Deception isn't preferable. But if no one knows the difference, what's the harm? Sometimes I don't bother with skinny milk for a similar reason, especially if the customer snubs full-cream for having too much fat content, then asks for a couple of sugars and a lavish doughnut. After all, who’s the real culprit there? Besides, when I do give a skinny-milk drinker full-cream, I usually get the following response, “Wow, the coffee tastes good today.” So I’m doing a favour, really.
The confusion over what is what carries through to coffee types, too. Often, a customer will order a latte and flat white. And sometimes a cappuccino with no chocolate as well. Technically, the only difference between these three orders is the vessel in which the coffee is served and, if you want to get fussy, the amount of foam.
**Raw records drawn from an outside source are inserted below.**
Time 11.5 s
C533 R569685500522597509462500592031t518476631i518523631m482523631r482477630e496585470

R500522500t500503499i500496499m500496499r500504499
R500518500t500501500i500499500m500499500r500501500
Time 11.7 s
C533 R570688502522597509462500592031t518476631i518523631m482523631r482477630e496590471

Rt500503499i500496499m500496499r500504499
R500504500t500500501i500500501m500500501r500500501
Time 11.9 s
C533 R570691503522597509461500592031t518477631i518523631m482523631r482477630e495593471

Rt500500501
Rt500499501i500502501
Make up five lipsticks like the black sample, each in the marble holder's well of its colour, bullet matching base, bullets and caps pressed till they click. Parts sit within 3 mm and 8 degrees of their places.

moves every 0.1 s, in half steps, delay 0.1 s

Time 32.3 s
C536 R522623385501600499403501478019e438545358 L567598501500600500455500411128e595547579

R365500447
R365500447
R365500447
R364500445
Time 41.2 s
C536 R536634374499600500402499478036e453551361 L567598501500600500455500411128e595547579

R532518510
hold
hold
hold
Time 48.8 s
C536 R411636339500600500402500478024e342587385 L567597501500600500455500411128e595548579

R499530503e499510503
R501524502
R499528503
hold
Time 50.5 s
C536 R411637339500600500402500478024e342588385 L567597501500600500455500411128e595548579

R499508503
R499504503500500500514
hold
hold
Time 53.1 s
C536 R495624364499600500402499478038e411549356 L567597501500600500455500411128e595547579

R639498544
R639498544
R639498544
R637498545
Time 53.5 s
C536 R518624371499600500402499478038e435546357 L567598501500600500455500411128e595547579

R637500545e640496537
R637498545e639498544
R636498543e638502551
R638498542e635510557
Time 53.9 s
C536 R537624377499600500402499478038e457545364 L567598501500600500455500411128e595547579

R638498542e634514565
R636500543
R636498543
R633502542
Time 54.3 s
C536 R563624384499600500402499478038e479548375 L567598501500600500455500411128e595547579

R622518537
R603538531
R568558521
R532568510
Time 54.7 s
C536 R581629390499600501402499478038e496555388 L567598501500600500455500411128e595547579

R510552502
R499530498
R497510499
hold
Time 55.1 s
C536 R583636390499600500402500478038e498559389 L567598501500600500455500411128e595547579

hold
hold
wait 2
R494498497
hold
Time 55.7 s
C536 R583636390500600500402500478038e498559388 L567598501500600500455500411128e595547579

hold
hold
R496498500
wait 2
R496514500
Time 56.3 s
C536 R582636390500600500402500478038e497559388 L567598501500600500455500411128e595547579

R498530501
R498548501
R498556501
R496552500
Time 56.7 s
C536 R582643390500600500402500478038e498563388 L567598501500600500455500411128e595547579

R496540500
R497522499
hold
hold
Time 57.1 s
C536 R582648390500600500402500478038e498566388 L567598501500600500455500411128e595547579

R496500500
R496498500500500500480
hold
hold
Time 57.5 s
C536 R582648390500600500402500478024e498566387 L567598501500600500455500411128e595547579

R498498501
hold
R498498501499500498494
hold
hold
Flat whites are served in a cup and have the least amount of foam; cappuccinos are also served in a cup and have the most foam. Lattes, meanwhile, live in a glass and, foam-wise, is somewhere in-between the former two. But when the cafe’s busy and the barista is pressed for time and the coffees are all takeaway, there is no difference.
"A flat white, latte and a cappuccino with no foam, please," a customer once asked.
"So, three lattes, then?"
"No, I said, a flat white, latte and cappuccino with no foam."
Customers can be very insistent as if they're defending some foundational belief system. "What! You're saying a takeaway latte and a cappuccino with no chocolate are the same thing? Ha! And I suppose you're also going to tell me the world isn't flat, either. " You don't want to challenge them further, the same way you wouldn't go out of your way to prove to a child the Easter Bunny isn't real.
Eventually, the customer collected the three identical takeaways, walked outside and, shortly after, returned to the bench and said, “But what’s what?” She glided a hand over the three black lids which I'd forgotten to mark.
In an eenie-meenie-miney-moe fashion, I said, “that’s the latte, that’s the flat white, and that’s the cappuccino with no foam.”
“But how do you know?” she asked.
“Umm.”
She scoffed.
God knows what would've happened if I told her the truth. So I relented. “I’ll just do them again for you.”